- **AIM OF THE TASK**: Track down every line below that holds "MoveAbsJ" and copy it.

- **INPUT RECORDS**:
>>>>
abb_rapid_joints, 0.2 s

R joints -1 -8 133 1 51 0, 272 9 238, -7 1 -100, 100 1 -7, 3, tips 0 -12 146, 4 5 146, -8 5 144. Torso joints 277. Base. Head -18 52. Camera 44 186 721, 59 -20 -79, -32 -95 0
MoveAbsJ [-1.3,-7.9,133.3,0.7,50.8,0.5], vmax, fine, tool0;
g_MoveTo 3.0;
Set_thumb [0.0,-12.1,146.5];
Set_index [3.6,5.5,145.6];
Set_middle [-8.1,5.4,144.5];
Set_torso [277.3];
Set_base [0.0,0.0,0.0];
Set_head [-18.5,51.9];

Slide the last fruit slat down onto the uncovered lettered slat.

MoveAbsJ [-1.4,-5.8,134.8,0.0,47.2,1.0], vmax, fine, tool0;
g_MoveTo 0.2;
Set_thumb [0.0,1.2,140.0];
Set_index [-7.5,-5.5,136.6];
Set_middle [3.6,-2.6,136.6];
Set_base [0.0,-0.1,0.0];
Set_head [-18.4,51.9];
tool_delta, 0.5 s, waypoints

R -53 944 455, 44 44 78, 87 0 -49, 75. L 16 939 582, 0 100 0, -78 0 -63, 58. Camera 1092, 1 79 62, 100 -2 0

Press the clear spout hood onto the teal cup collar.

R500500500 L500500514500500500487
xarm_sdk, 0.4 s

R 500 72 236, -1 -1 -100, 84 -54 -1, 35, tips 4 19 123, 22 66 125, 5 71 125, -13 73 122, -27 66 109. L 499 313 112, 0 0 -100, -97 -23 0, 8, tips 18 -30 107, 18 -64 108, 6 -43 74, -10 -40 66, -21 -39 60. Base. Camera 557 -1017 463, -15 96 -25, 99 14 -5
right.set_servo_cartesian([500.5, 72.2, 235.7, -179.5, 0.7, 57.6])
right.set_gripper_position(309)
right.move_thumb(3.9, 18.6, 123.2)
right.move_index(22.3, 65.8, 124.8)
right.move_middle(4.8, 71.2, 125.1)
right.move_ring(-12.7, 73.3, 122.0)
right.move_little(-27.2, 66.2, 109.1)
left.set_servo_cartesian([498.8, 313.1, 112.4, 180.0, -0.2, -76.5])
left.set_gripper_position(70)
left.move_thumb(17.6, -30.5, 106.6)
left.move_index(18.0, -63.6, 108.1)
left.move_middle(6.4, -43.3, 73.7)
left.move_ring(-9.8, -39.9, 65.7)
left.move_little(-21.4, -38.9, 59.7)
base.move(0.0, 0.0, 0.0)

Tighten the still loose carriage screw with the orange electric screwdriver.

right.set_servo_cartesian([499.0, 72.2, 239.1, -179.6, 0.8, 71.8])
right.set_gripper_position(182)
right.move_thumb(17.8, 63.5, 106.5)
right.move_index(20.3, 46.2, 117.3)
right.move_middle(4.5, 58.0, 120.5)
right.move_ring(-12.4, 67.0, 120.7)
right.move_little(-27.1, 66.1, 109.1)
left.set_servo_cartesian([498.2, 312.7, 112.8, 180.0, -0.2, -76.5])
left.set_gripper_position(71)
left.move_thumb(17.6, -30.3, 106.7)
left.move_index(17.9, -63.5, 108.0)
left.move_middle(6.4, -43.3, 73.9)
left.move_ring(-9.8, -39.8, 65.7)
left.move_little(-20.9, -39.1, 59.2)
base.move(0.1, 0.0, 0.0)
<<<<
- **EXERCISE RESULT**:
MoveAbsJ [-1.3,-7.9,133.3,0.7,50.8,0.5], vmax, fine, tool0;
MoveAbsJ [-1.4,-5.8,134.8,0.0,47.2,1.0], vmax, fine, tool0;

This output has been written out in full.